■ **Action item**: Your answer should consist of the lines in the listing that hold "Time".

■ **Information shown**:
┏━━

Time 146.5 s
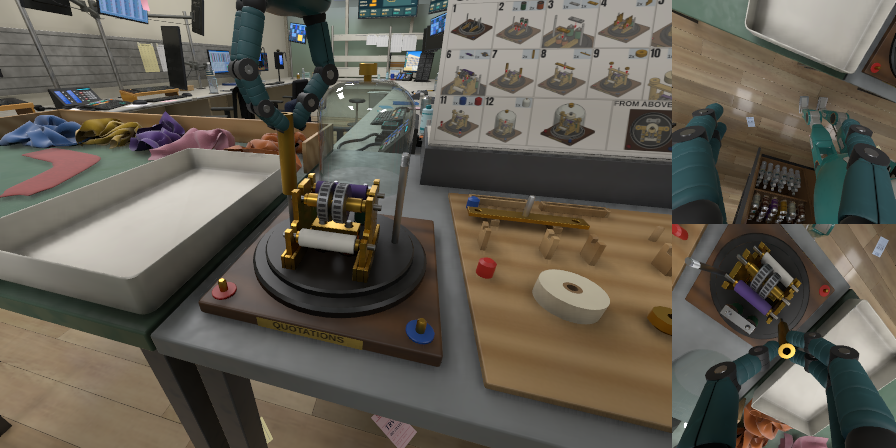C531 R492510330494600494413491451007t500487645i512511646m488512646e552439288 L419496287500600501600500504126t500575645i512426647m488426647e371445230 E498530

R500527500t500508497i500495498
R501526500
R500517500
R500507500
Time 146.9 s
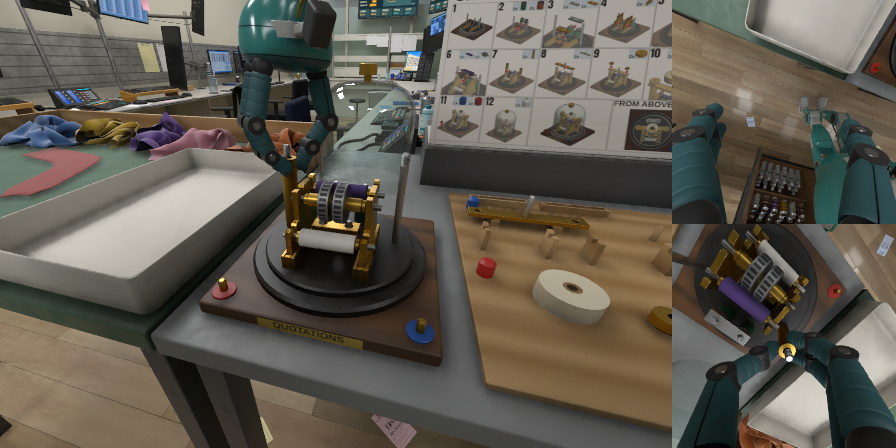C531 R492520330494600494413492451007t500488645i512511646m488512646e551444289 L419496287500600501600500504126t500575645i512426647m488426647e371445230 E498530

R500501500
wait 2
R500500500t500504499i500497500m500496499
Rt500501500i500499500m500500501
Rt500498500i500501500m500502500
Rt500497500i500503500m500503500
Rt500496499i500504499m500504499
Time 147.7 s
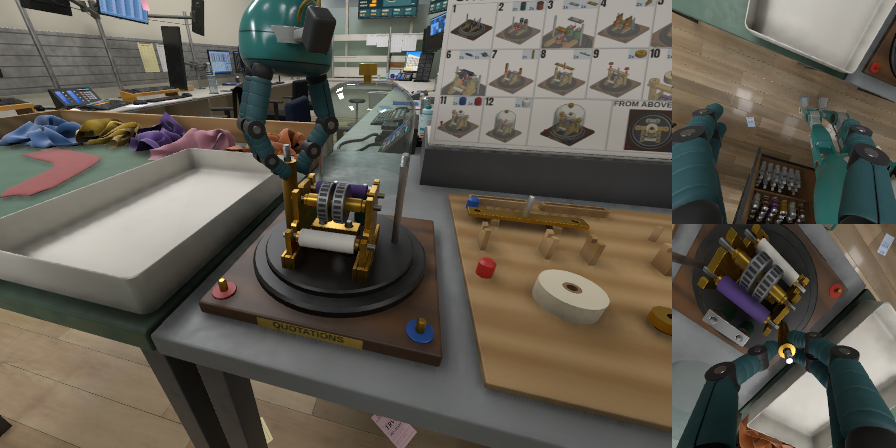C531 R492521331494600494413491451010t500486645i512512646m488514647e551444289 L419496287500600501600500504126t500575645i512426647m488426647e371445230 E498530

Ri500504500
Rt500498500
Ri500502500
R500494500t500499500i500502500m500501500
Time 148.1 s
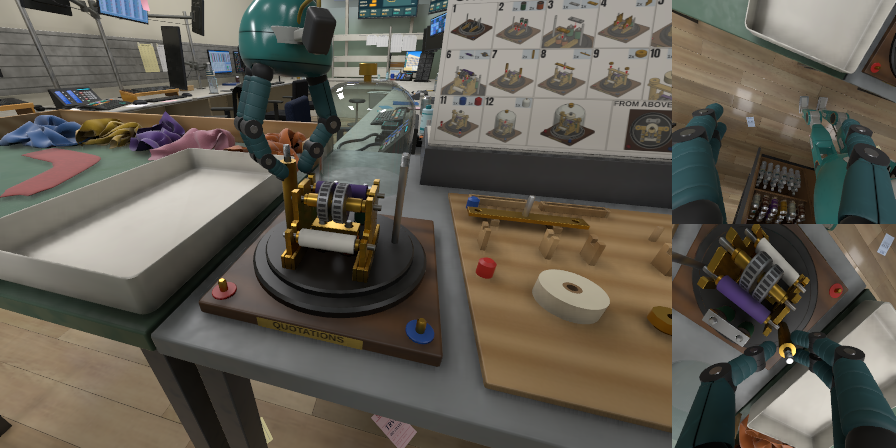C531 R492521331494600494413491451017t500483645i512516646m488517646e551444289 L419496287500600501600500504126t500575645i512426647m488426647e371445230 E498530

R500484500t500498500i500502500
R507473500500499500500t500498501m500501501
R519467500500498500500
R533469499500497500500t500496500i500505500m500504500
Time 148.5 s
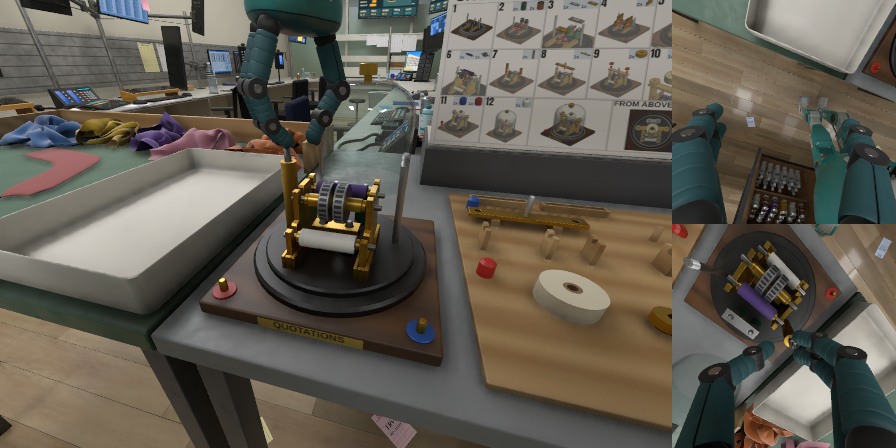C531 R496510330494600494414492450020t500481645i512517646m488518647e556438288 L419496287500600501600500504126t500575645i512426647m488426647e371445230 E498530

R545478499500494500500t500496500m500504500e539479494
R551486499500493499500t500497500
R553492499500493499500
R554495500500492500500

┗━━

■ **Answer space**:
Time 146.5 s
Time 146.9 s
Time 147.7 s
Time 148.1 s
Time 148.5 s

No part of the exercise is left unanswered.